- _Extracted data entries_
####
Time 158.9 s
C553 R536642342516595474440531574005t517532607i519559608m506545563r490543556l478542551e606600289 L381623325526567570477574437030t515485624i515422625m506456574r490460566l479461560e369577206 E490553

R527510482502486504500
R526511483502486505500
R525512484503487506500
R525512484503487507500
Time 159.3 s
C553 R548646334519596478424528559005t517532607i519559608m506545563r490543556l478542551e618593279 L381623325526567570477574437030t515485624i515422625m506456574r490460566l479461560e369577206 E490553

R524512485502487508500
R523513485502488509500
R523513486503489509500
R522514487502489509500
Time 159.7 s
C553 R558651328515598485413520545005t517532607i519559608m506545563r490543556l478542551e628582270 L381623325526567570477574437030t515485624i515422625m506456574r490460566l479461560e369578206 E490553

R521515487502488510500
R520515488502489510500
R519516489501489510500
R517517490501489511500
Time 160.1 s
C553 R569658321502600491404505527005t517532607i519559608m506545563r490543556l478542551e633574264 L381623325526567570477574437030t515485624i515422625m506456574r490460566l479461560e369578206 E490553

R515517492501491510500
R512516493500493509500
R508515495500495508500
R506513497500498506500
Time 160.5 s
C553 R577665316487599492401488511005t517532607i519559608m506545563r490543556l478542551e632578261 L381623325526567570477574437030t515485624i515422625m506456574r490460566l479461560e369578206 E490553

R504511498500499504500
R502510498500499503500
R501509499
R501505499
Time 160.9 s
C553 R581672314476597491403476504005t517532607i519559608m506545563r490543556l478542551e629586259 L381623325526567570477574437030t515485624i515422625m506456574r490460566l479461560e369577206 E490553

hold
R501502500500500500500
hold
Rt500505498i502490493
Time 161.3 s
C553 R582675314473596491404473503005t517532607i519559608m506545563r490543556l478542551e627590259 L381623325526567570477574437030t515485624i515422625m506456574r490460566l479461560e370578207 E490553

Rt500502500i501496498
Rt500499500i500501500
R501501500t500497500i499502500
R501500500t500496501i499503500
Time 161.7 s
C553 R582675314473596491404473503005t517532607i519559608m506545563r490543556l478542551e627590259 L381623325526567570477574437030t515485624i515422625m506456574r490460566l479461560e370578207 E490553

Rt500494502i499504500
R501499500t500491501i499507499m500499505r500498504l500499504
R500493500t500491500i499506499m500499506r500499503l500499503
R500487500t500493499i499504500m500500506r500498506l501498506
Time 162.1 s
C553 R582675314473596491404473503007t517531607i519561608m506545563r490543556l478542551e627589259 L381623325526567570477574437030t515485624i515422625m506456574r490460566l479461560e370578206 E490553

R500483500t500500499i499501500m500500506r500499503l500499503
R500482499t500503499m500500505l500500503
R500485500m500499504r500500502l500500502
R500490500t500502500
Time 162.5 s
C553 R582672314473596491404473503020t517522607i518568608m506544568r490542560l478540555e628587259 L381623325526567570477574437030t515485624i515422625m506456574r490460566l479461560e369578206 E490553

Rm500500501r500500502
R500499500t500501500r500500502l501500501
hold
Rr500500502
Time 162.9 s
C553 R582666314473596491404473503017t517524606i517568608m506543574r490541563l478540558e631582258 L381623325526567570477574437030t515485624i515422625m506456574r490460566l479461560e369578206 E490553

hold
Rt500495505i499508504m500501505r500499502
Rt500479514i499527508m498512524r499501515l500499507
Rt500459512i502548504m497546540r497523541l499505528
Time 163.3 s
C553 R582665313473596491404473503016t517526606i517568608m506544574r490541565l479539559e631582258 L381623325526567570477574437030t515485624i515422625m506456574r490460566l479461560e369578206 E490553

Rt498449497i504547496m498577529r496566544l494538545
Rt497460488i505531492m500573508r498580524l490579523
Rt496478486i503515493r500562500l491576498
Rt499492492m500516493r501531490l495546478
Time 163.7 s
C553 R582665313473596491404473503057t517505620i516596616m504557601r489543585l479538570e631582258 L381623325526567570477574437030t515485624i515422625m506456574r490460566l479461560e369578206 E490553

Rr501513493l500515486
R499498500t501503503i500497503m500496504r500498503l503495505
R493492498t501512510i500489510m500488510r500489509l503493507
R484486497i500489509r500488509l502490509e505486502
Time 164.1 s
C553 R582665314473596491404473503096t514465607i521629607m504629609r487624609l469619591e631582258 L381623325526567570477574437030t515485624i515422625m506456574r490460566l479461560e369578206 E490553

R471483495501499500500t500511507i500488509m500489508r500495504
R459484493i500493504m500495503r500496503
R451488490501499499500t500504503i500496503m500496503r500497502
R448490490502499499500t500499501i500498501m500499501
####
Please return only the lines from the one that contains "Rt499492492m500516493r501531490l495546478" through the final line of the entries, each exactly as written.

Rt499492492m500516493r501531490l495546478
Time 163.7 s
C553 R582665313473596491404473503057t517505620i516596616m504557601r489543585l479538570e631582258 L381623325526567570477574437030t515485624i515422625m506456574r490460566l479461560e369578206 E490553

Rr501513493l500515486
R499498500t501503503i500497503m500496504r500498503l503495505
R493492498t501512510i500489510m500488510r500489509l503493507
R484486497i500489509r500488509l502490509e505486502
Time 164.1 s
C553 R582665314473596491404473503096t514465607i521629607m504629609r487624609l469619591e631582258 L381623325526567570477574437030t515485624i515422625m506456574r490460566l479461560e369578206 E490553

R471483495501499500500t500511507i500488509m500489508r500495504
R459484493i500493504m500495503r500496503
R451488490501499499500t500504503i500496503m500496503r500497502
R448490490502499499500t500499501i500498501m500499501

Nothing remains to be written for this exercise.